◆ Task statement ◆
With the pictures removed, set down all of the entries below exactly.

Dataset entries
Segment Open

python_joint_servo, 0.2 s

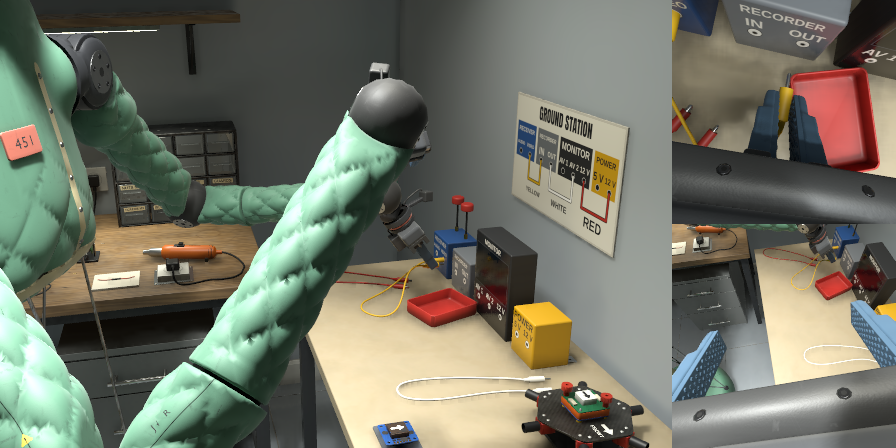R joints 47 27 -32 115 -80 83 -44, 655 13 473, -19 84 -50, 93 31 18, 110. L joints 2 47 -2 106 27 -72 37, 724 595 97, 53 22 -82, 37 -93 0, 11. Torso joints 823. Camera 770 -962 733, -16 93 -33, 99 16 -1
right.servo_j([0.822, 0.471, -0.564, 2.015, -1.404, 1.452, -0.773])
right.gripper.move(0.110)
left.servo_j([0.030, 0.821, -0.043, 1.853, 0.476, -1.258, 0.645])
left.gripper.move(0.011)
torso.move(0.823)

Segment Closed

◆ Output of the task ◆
python_joint_servo, 0.2 s

R joints 47 27 -32 115 -80 83 -44, 655 13 473, -19 84 -50, 93 31 18, 110. L joints 2 47 -2 106 27 -72 37, 724 595 97, 53 22 -82, 37 -93 0, 11. Torso joints 823. Camera 770 -962 733, -16 93 -33, 99 16 -1
right.servo_j([0.822, 0.471, -0.564, 2.015, -1.404, 1.452, -0.773])
right.gripper.move(0.110)
left.servo_j([0.030, 0.821, -0.043, 1.853, 0.476, -1.258, 0.645])
left.gripper.move(0.011)
torso.move(0.823)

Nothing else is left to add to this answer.